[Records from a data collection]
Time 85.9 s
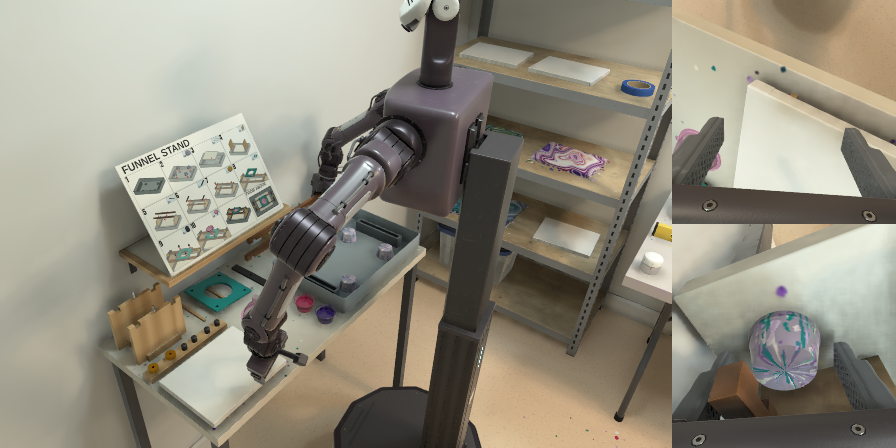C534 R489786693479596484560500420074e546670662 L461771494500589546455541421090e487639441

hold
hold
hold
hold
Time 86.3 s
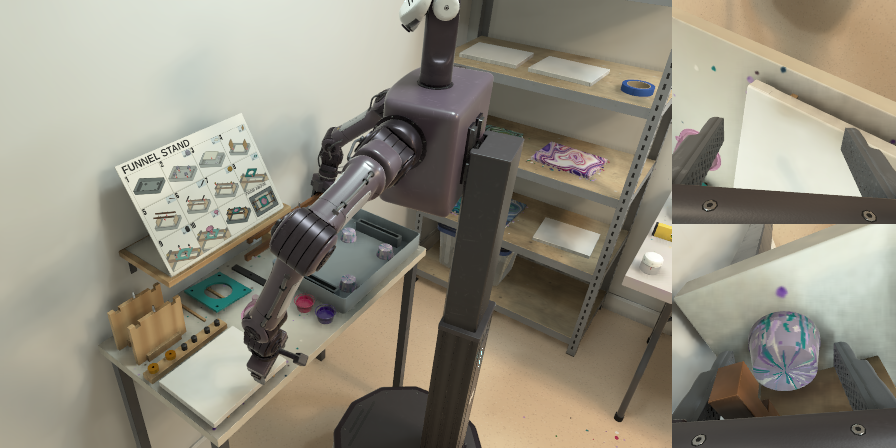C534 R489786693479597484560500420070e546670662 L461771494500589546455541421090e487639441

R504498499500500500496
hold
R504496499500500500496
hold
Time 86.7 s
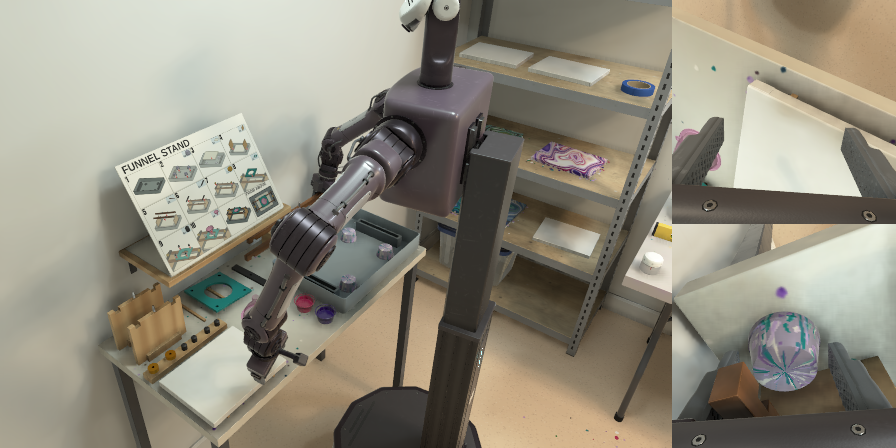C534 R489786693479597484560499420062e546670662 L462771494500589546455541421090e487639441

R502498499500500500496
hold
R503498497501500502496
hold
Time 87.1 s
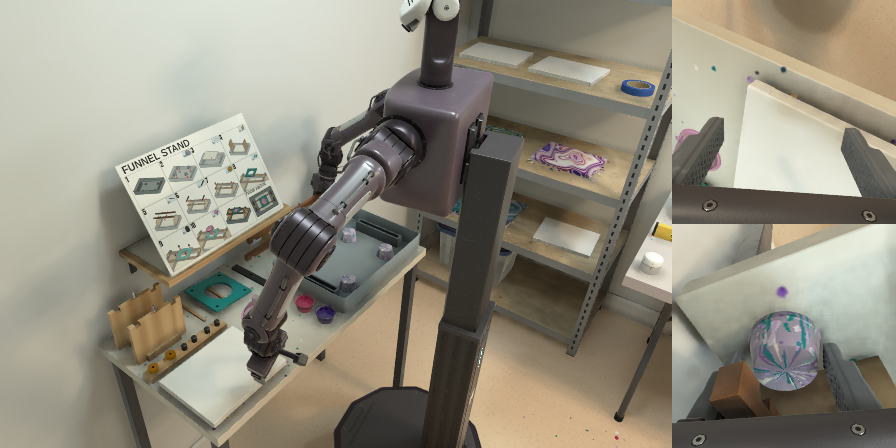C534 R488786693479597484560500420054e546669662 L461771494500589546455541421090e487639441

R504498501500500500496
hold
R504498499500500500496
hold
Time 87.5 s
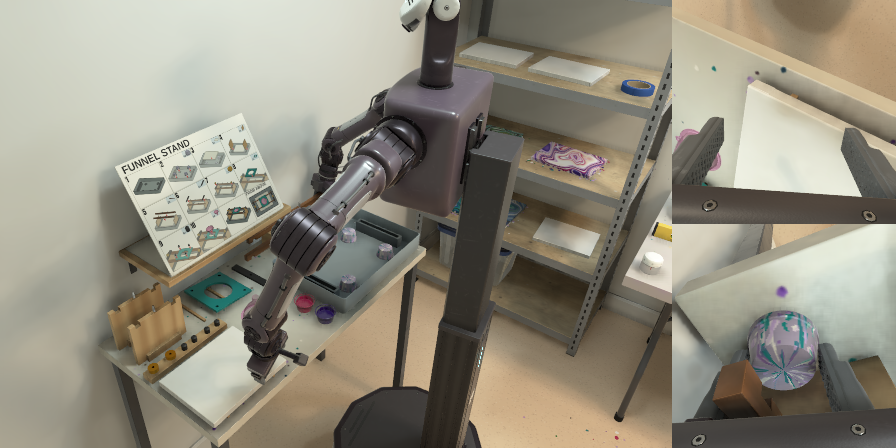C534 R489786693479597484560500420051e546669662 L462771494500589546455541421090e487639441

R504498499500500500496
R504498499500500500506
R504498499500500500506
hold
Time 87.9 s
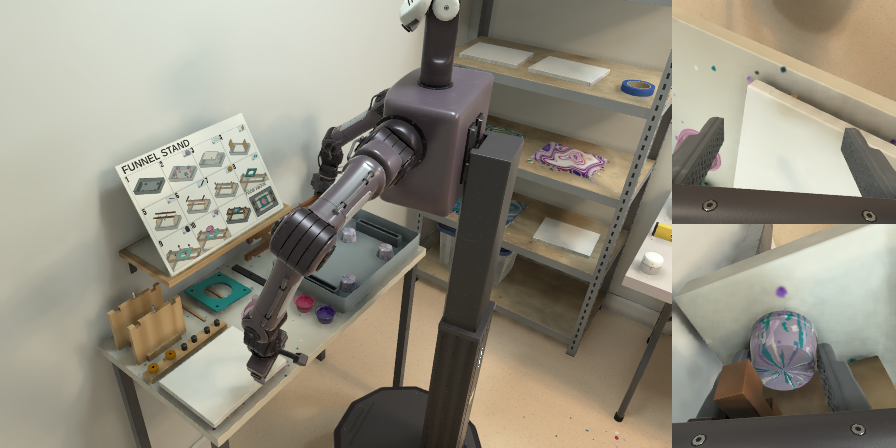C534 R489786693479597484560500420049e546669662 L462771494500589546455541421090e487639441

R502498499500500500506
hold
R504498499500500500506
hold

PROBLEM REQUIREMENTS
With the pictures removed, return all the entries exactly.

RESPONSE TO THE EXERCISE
Time 85.9 s
C534 R489786693479596484560500420074e546670662 L461771494500589546455541421090e487639441

hold
hold
hold
hold
Time 86.3 s
C534 R489786693479597484560500420070e546670662 L461771494500589546455541421090e487639441

R504498499500500500496
hold
R504496499500500500496
hold
Time 86.7 s
C534 R489786693479597484560499420062e546670662 L462771494500589546455541421090e487639441

R502498499500500500496
hold
R503498497501500502496
hold
Time 87.1 s
C534 R488786693479597484560500420054e546669662 L461771494500589546455541421090e487639441

R504498501500500500496
hold
R504498499500500500496
hold
Time 87.5 s
C534 R489786693479597484560500420051e546669662 L462771494500589546455541421090e487639441

R504498499500500500496
R504498499500500500506
R504498499500500500506
hold
Time 87.9 s
C534 R489786693479597484560500420049e546669662 L462771494500589546455541421090e487639441

R502498499500500500506
hold
R504498499500500500506
hold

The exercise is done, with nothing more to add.